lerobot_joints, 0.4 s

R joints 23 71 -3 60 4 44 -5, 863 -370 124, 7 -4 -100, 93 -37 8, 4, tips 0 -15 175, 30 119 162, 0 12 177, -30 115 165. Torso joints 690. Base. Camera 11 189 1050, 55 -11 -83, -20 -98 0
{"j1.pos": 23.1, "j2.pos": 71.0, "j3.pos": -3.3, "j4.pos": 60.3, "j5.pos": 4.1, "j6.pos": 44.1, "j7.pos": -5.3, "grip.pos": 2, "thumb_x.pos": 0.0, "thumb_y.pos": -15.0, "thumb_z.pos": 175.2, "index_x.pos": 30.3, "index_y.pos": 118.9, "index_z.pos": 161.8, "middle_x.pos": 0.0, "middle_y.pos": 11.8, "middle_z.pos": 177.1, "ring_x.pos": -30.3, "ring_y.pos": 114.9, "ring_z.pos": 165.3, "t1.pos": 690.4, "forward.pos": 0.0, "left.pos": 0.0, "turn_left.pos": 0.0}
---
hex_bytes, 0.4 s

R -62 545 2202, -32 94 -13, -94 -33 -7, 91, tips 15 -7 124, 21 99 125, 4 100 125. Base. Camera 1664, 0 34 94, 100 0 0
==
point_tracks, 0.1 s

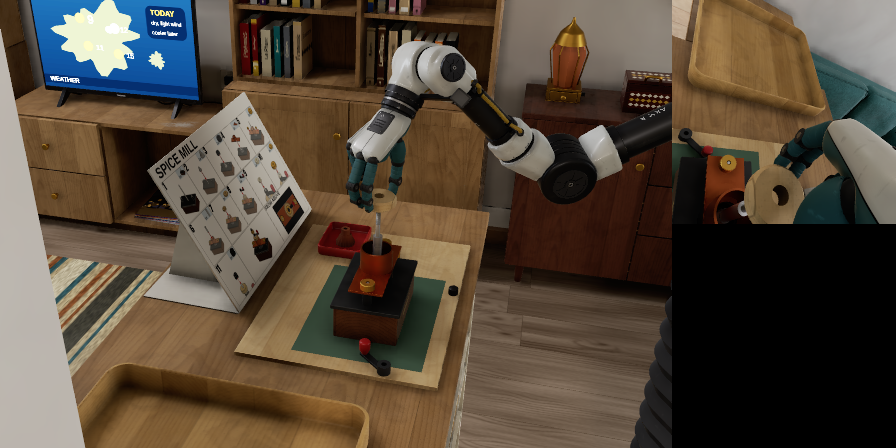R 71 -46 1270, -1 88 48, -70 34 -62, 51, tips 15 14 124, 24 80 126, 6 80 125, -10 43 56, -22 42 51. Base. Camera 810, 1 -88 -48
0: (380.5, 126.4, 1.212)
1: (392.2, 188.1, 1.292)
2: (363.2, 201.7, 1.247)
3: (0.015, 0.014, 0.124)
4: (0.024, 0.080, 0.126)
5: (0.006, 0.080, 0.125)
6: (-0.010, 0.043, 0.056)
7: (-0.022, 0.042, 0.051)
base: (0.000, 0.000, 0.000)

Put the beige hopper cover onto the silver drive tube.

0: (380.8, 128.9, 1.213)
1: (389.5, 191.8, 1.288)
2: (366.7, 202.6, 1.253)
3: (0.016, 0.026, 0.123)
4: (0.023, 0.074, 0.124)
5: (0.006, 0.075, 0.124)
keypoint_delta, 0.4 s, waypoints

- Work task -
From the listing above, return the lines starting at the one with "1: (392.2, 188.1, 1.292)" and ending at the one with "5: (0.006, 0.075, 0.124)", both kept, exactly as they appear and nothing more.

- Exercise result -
1: (392.2, 188.1, 1.292)
2: (363.2, 201.7, 1.247)
3: (0.015, 0.014, 0.124)
4: (0.024, 0.080, 0.126)
5: (0.006, 0.080, 0.125)
6: (-0.010, 0.043, 0.056)
7: (-0.022, 0.042, 0.051)
base: (0.000, 0.000, 0.000)

Put the beige hopper cover onto the silver drive tube.

0: (380.8, 128.9, 1.213)
1: (389.5, 191.8, 1.288)
2: (366.7, 202.6, 1.253)
3: (0.016, 0.026, 0.123)
4: (0.023, 0.074, 0.124)
5: (0.006, 0.075, 0.124)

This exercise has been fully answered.